Born in the town of Bezhetsk in Russia's Tver Oblast in 1861, Vasily Vasilievich Andreyev is credited with the modern development and promotion of several traditional Russian musical instruments, most notably the balalaika, and is widely considered to be one of the founding influences of the Eastern European folk instrument movement.

Raised by his mother and stepfather in St Petersburg, he revealed his talent for music at an early age and at ten years old he could play the balalaika and number of other folk music instruments. Andreyev started his professional music career by playing the violin in various establishments visited by European tourists, where he was often asked to perform traditional Russian music. He started to build a repertoire of Russian songs, many of which he performed on a balalaika he had made as a replica of the instrument he saw a peasant playing. His performances on this interesting triangular-shaped stringed instrument proved to be very popular, and soon he had other musicians join him, each playing on a different type of balalaika.

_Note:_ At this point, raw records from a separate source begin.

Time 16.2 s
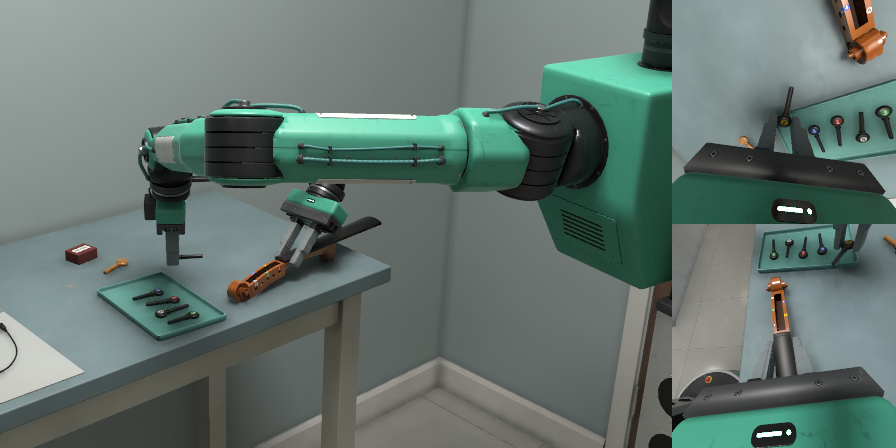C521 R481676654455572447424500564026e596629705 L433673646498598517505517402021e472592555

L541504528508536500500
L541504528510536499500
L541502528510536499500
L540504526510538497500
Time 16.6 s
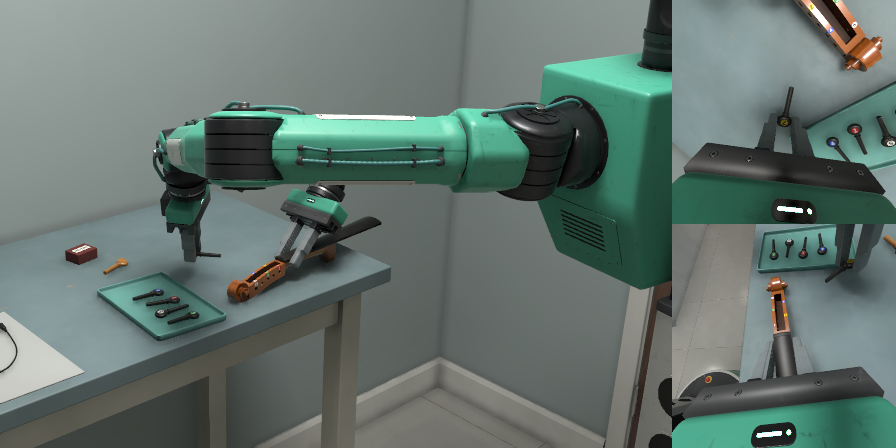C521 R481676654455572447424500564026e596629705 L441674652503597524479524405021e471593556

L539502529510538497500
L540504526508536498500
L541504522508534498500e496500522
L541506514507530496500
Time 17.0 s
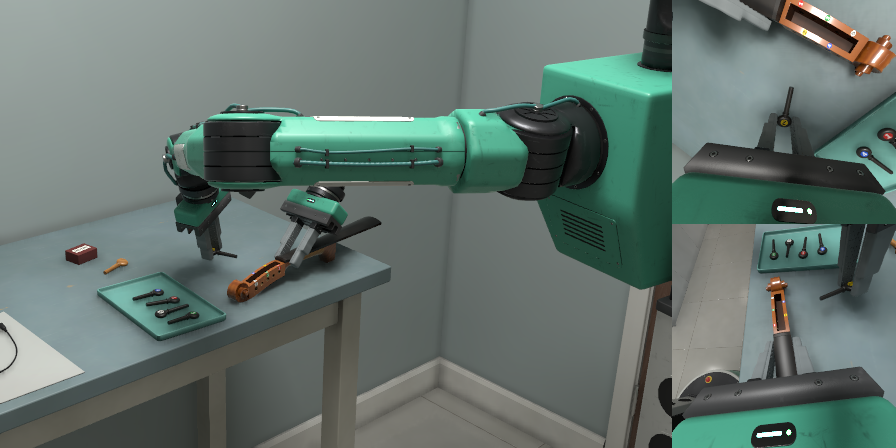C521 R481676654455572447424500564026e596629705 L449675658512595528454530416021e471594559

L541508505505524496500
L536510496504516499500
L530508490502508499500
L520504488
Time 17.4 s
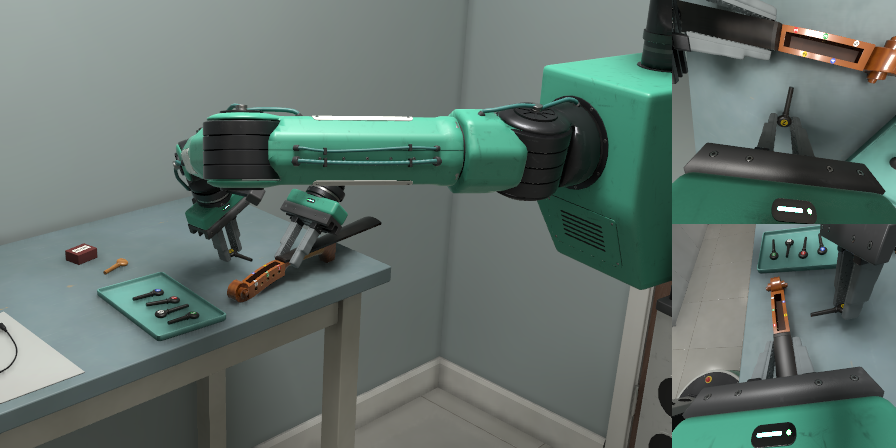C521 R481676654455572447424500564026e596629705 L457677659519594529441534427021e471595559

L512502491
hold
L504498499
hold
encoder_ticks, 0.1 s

By 1881, this ensemble had grown into an orchestra named the Great Russian Orchestra, consisting of a variety of stringed instruments, including different types of balalaikas, domras (a type of lute) and gusli (derived from the ancient lyre), as well as zhaleikas (a single-reed hornpipe) and percussion instruments such as bubens and makras. Some of the instruments had been customized to suit the needs of an orchestra, making them unique. The Great Russian Orchestra became famous within a few years, inspiring others to learn to play traditional musical instruments, as well as to compose music specifically for them, once again, most notably for the balalaika.

This talented Russian musician's achievements included the development of a standardized balalaika; reviving the popularity of the three-stringed domra as well as the traditional gusli; composing his own music; and arranging traditional Russia folk songs for orchestral performance. After The Great Russian Orchestra toured Great Britain in the first decade of the 20th century, the Russian folk music performed by the orchestra gained international popularity, and although some members of the so-called intelligentsia of the time criticized the orchestra for not being truly traditional Russian, they did much to revive and promote the folk music of Russia.